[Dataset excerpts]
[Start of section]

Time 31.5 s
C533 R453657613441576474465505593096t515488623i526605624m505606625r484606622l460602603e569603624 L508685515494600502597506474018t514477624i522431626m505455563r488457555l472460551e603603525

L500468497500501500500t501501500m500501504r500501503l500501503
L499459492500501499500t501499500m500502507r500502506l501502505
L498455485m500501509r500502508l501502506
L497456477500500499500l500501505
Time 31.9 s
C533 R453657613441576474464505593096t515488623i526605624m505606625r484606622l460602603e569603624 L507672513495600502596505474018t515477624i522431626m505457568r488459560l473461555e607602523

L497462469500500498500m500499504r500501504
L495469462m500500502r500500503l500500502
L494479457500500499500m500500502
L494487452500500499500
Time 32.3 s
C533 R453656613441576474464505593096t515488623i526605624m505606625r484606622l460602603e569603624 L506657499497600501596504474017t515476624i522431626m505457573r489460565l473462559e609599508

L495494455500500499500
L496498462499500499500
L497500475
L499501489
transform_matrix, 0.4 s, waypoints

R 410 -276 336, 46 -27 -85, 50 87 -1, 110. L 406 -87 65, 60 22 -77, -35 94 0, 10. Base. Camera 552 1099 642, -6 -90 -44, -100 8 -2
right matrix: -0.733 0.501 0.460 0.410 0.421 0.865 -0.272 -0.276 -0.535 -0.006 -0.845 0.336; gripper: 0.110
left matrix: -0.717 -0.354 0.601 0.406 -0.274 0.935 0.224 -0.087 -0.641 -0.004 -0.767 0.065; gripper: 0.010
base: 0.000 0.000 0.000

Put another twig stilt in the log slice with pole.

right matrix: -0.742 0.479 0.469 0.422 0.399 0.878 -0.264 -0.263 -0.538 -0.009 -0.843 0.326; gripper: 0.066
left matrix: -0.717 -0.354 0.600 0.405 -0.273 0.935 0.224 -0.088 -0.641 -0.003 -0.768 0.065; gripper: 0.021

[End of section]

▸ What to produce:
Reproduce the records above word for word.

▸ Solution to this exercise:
Time 31.5 s
C533 R453657613441576474465505593096t515488623i526605624m505606625r484606622l460602603e569603624 L508685515494600502597506474018t514477624i522431626m505455563r488457555l472460551e603603525

L500468497500501500500t501501500m500501504r500501503l500501503
L499459492500501499500t501499500m500502507r500502506l501502505
L498455485m500501509r500502508l501502506
L497456477500500499500l500501505
Time 31.9 s
C533 R453657613441576474464505593096t515488623i526605624m505606625r484606622l460602603e569603624 L507672513495600502596505474018t515477624i522431626m505457568r488459560l473461555e607602523

L497462469500500498500m500499504r500501504
L495469462m500500502r500500503l500500502
L494479457500500499500m500500502
L494487452500500499500
Time 32.3 s
C533 R453656613441576474464505593096t515488623i526605624m505606625r484606622l460602603e569603624 L506657499497600501596504474017t515476624i522431626m505457573r489460565l473462559e609599508

L495494455500500499500
L496498462499500499500
L497500475
L499501489
transform_matrix, 0.4 s, waypoints

R 410 -276 336, 46 -27 -85, 50 87 -1, 110. L 406 -87 65, 60 22 -77, -35 94 0, 10. Base. Camera 552 1099 642, -6 -90 -44, -100 8 -2
right matrix: -0.733 0.501 0.460 0.410 0.421 0.865 -0.272 -0.276 -0.535 -0.006 -0.845 0.336; gripper: 0.110
left matrix: -0.717 -0.354 0.601 0.406 -0.274 0.935 0.224 -0.087 -0.641 -0.004 -0.767 0.065; gripper: 0.010
base: 0.000 0.000 0.000

Put another twig stilt in the log slice with pole.

right matrix: -0.742 0.479 0.469 0.422 0.399 0.878 -0.264 -0.263 -0.538 -0.009 -0.843 0.326; gripper: 0.066
left matrix: -0.717 -0.354 0.600 0.405 -0.273 0.935 0.224 -0.088 -0.641 -0.003 -0.768 0.065; gripper: 0.021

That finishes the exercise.